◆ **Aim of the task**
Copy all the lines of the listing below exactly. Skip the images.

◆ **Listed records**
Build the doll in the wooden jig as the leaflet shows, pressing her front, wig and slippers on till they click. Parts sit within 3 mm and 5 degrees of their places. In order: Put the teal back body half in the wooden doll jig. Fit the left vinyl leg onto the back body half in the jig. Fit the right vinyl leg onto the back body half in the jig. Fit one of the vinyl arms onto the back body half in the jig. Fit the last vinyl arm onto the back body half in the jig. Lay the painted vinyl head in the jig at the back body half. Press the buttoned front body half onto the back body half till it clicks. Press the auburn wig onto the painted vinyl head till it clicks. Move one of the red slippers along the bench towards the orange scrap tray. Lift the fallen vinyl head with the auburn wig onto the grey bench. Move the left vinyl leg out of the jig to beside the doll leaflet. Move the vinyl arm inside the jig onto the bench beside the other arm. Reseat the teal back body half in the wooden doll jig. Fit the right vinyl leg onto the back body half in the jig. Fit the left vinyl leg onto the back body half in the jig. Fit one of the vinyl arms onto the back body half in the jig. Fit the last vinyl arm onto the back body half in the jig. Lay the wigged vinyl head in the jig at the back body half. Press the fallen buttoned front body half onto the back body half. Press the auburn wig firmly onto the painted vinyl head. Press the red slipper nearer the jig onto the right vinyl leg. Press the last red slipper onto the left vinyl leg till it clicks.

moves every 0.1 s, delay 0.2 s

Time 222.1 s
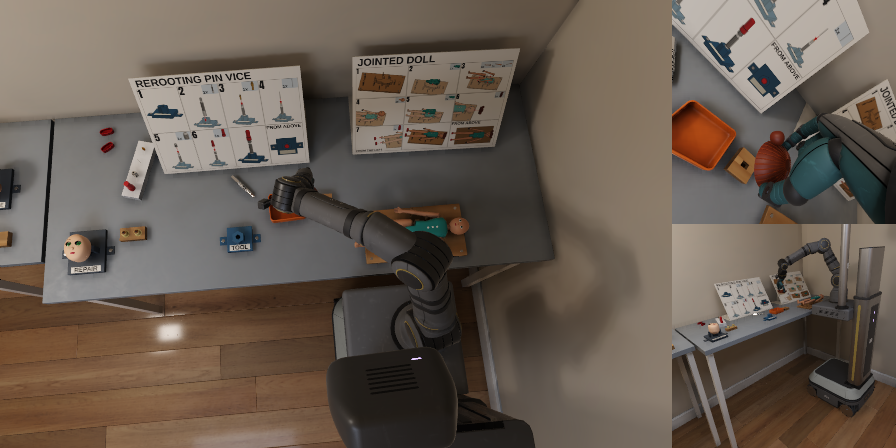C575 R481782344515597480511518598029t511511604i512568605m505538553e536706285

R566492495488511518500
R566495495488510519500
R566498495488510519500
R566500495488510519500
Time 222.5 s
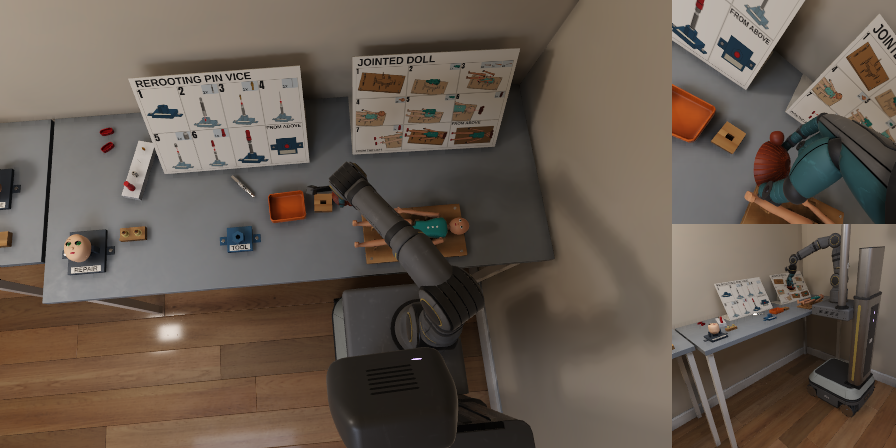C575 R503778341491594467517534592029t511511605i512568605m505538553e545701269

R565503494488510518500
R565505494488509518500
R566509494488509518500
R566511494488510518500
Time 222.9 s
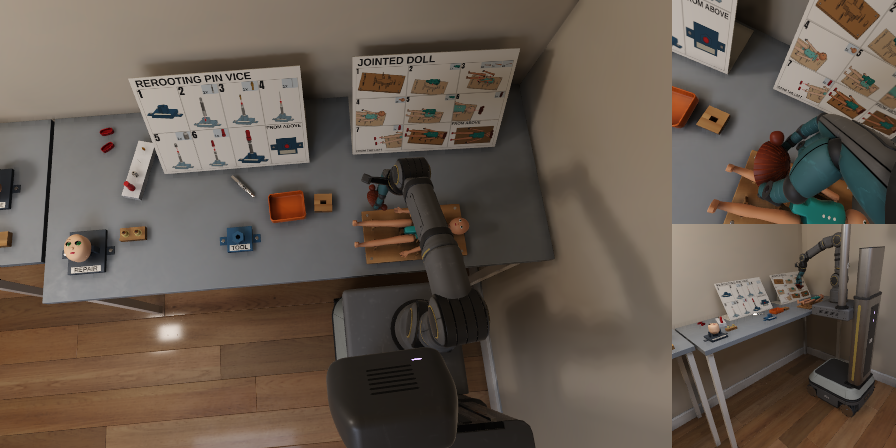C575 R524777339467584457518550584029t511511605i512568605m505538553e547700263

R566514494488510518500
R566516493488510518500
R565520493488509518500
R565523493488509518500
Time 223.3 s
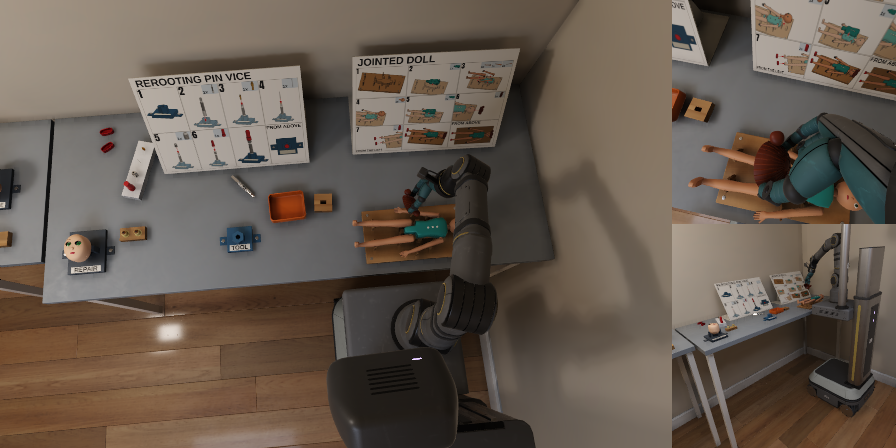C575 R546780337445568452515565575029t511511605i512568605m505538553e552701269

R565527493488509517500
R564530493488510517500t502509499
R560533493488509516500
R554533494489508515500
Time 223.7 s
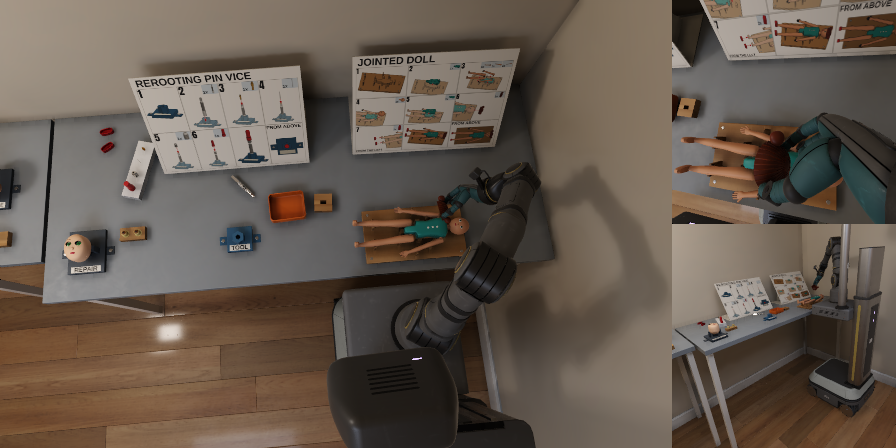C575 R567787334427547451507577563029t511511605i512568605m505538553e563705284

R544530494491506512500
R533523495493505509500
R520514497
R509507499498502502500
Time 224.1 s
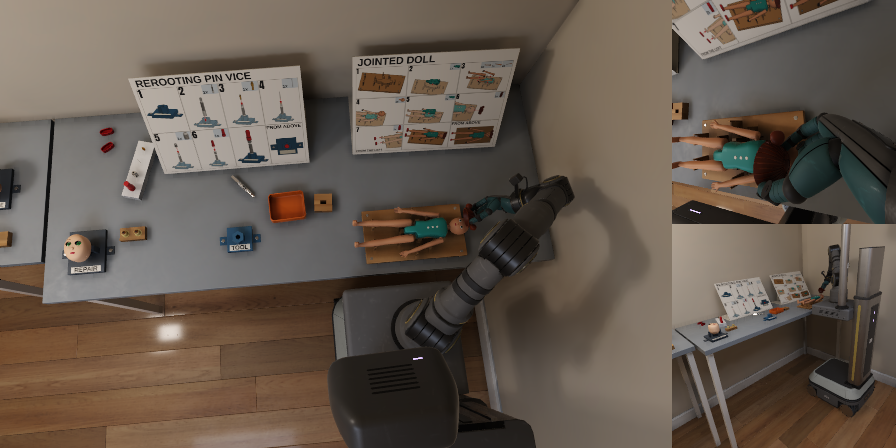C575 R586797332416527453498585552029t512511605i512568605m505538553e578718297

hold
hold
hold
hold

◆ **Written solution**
Build the doll in the wooden jig as the leaflet shows, pressing her front, wig and slippers on till they click. Parts sit within 3 mm and 5 degrees of their places. In order: Put the teal back body half in the wooden doll jig. Fit the left vinyl leg onto the back body half in the jig. Fit the right vinyl leg onto the back body half in the jig. Fit one of the vinyl arms onto the back body half in the jig. Fit the last vinyl arm onto the back body half in the jig. Lay the painted vinyl head in the jig at the back body half. Press the buttoned front body half onto the back body half till it clicks. Press the auburn wig onto the painted vinyl head till it clicks. Move one of the red slippers along the bench towards the orange scrap tray. Lift the fallen vinyl head with the auburn wig onto the grey bench. Move the left vinyl leg out of the jig to beside the doll leaflet. Move the vinyl arm inside the jig onto the bench beside the other arm. Reseat the teal back body half in the wooden doll jig. Fit the right vinyl leg onto the back body half in the jig. Fit the left vinyl leg onto the back body half in the jig. Fit one of the vinyl arms onto the back body half in the jig. Fit the last vinyl arm onto the back body half in the jig. Lay the wigged vinyl head in the jig at the back body half. Press the fallen buttoned front body half onto the back body half. Press the auburn wig firmly onto the painted vinyl head. Press the red slipper nearer the jig onto the right vinyl leg. Press the last red slipper onto the left vinyl leg till it clicks.

moves every 0.1 s, delay 0.2 s

Time 222.1 s
C575 R481782344515597480511518598029t511511604i512568605m505538553e536706285

R566492495488511518500
R566495495488510519500
R566498495488510519500
R566500495488510519500
Time 222.5 s
C575 R503778341491594467517534592029t511511605i512568605m505538553e545701269

R565503494488510518500
R565505494488509518500
R566509494488509518500
R566511494488510518500
Time 222.9 s
C575 R524777339467584457518550584029t511511605i512568605m505538553e547700263

R566514494488510518500
R566516493488510518500
R565520493488509518500
R565523493488509518500
Time 223.3 s
C575 R546780337445568452515565575029t511511605i512568605m505538553e552701269

R565527493488509517500
R564530493488510517500t502509499
R560533493488509516500
R554533494489508515500
Time 223.7 s
C575 R567787334427547451507577563029t511511605i512568605m505538553e563705284

R544530494491506512500
R533523495493505509500
R520514497
R509507499498502502500
Time 224.1 s
C575 R586797332416527453498585552029t512511605i512568605m505538553e578718297

hold
hold
hold
hold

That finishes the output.